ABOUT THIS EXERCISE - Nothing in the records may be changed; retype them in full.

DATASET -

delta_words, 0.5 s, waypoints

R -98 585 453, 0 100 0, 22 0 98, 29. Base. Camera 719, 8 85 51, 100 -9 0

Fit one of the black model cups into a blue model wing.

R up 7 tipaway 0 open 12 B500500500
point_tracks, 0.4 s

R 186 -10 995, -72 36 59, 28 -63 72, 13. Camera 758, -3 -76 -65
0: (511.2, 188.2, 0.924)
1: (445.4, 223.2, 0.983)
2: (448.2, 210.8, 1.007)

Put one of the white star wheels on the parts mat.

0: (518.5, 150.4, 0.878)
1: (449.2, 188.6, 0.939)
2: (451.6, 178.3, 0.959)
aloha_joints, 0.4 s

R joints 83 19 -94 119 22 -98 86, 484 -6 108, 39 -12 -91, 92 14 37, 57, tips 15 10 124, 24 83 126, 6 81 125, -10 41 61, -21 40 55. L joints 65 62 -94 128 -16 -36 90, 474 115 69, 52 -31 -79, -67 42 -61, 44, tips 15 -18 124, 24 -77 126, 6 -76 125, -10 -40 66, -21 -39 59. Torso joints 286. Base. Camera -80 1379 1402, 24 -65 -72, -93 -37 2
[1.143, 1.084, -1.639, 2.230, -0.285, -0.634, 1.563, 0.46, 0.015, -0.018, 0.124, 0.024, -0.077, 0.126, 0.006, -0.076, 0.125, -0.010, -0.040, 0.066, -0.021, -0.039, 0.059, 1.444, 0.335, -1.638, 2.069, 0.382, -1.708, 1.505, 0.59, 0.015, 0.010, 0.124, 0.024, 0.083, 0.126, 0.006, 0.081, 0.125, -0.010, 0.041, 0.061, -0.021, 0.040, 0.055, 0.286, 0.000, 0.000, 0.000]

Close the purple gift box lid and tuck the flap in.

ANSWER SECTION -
delta_words, 0.5 s, waypoints

R -98 585 453, 0 100 0, 22 0 98, 29. Base. Camera 719, 8 85 51, 100 -9 0

Fit one of the black model cups into a blue model wing.

R up 7 tipaway 0 open 12 B500500500
point_tracks, 0.4 s

R 186 -10 995, -72 36 59, 28 -63 72, 13. Camera 758, -3 -76 -65
0: (511.2, 188.2, 0.924)
1: (445.4, 223.2, 0.983)
2: (448.2, 210.8, 1.007)

Put one of the white star wheels on the parts mat.

0: (518.5, 150.4, 0.878)
1: (449.2, 188.6, 0.939)
2: (451.6, 178.3, 0.959)
aloha_joints, 0.4 s

R joints 83 19 -94 119 22 -98 86, 484 -6 108, 39 -12 -91, 92 14 37, 57, tips 15 10 124, 24 83 126, 6 81 125, -10 41 61, -21 40 55. L joints 65 62 -94 128 -16 -36 90, 474 115 69, 52 -31 -79, -67 42 -61, 44, tips 15 -18 124, 24 -77 126, 6 -76 125, -10 -40 66, -21 -39 59. Torso joints 286. Base. Camera -80 1379 1402, 24 -65 -72, -93 -37 2
[1.143, 1.084, -1.639, 2.230, -0.285, -0.634, 1.563, 0.46, 0.015, -0.018, 0.124, 0.024, -0.077, 0.126, 0.006, -0.076, 0.125, -0.010, -0.040, 0.066, -0.021, -0.039, 0.059, 1.444, 0.335, -1.638, 2.069, 0.382, -1.708, 1.505, 0.59, 0.015, 0.010, 0.124, 0.024, 0.083, 0.126, 0.006, 0.081, 0.125, -0.010, 0.041, 0.061, -0.021, 0.040, 0.055, 0.286, 0.000, 0.000, 0.000]

Close the purple gift box lid and tuck the flap in.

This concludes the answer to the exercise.